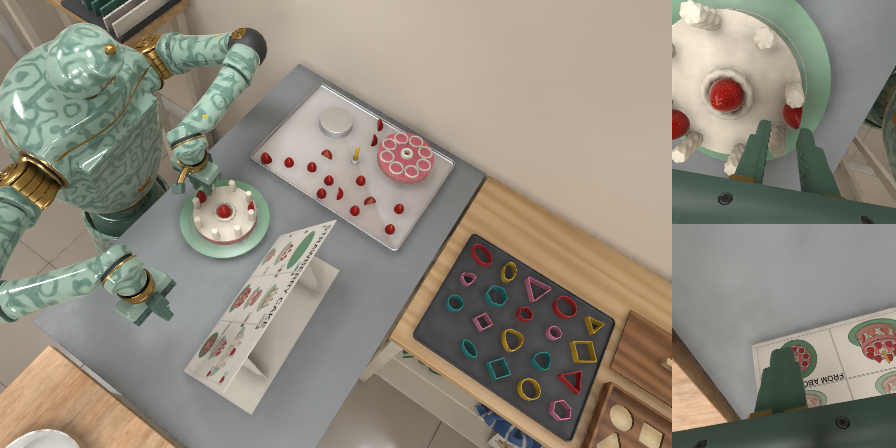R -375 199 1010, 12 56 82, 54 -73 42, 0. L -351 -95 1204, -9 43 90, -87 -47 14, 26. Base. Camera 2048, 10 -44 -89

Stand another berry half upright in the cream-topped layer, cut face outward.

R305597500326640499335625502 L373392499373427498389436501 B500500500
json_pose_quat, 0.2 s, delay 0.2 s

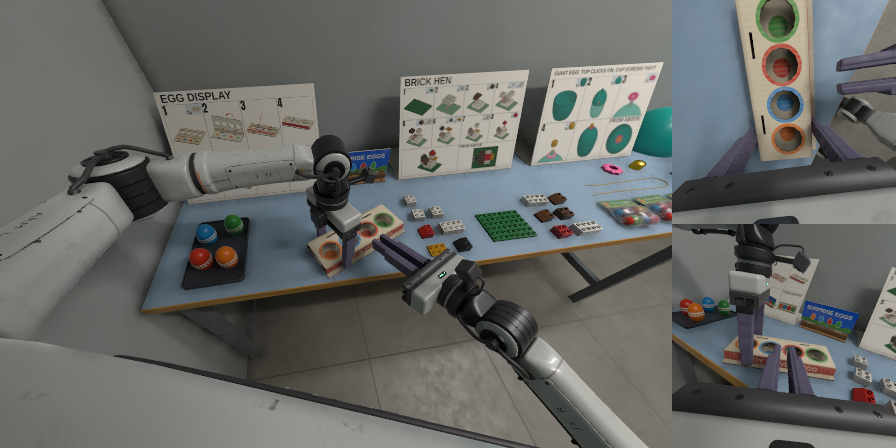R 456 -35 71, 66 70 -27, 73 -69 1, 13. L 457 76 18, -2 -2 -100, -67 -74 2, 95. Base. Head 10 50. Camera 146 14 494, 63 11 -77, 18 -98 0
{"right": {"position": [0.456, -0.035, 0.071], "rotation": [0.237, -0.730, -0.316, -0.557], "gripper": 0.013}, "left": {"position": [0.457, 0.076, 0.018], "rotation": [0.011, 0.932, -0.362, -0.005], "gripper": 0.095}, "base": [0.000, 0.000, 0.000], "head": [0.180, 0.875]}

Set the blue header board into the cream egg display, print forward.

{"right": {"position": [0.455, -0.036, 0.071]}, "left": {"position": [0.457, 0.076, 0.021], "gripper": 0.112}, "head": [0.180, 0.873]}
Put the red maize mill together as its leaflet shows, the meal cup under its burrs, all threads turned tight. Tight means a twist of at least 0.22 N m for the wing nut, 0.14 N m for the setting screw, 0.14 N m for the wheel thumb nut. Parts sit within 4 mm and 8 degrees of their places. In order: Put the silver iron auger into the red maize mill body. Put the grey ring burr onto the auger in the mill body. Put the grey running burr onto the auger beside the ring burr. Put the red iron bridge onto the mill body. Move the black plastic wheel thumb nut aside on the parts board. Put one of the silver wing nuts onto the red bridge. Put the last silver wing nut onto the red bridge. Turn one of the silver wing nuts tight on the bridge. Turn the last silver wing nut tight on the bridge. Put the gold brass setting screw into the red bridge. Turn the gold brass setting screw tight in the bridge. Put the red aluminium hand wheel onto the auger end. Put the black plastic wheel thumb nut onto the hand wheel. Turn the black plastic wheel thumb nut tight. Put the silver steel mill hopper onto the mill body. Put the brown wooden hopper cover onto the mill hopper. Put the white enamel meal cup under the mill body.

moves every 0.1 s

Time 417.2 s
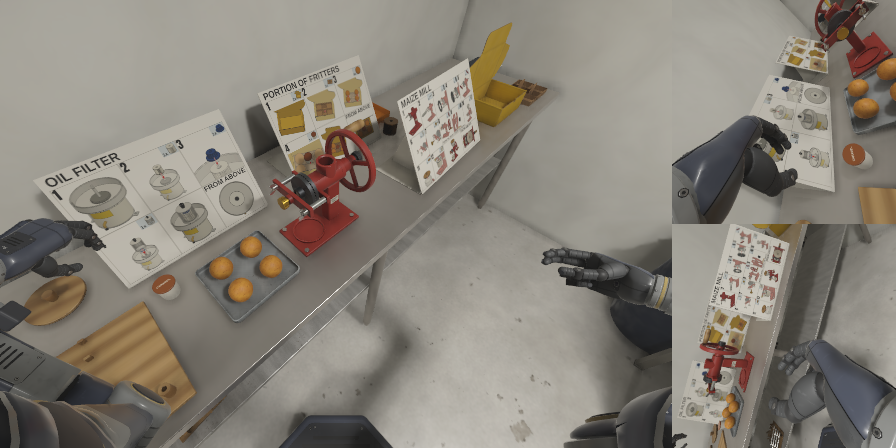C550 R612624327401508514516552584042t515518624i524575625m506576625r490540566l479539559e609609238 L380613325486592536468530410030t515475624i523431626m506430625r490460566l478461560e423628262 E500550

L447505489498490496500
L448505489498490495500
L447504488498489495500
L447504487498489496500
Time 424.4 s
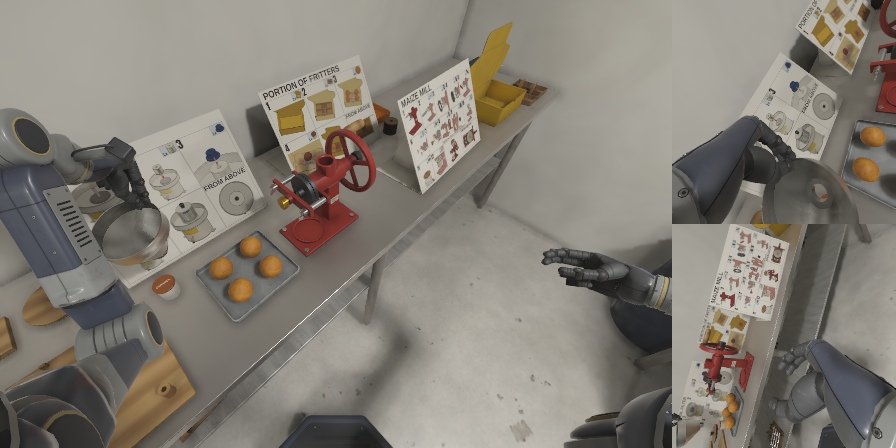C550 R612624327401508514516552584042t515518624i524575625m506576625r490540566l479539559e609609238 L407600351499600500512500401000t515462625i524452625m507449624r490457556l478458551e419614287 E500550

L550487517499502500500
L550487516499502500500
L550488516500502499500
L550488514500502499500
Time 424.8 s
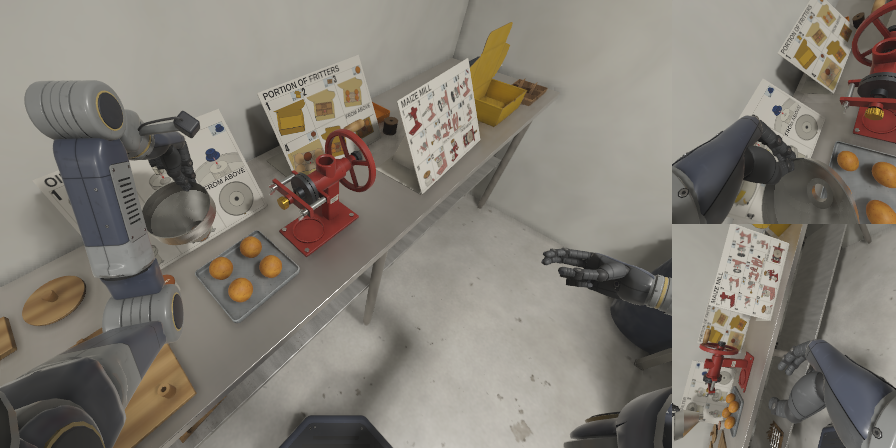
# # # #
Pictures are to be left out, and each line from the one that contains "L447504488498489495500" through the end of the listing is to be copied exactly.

L447504488498489495500
L447504487498489496500
Time 424.4 s
C550 R612624327401508514516552584042t515518624i524575625m506576625r490540566l479539559e609609238 L407600351499600500512500401000t515462625i524452625m507449624r490457556l478458551e419614287 E500550

L550487517499502500500
L550487516499502500500
L550488516500502499500
L550488514500502499500
Time 424.8 s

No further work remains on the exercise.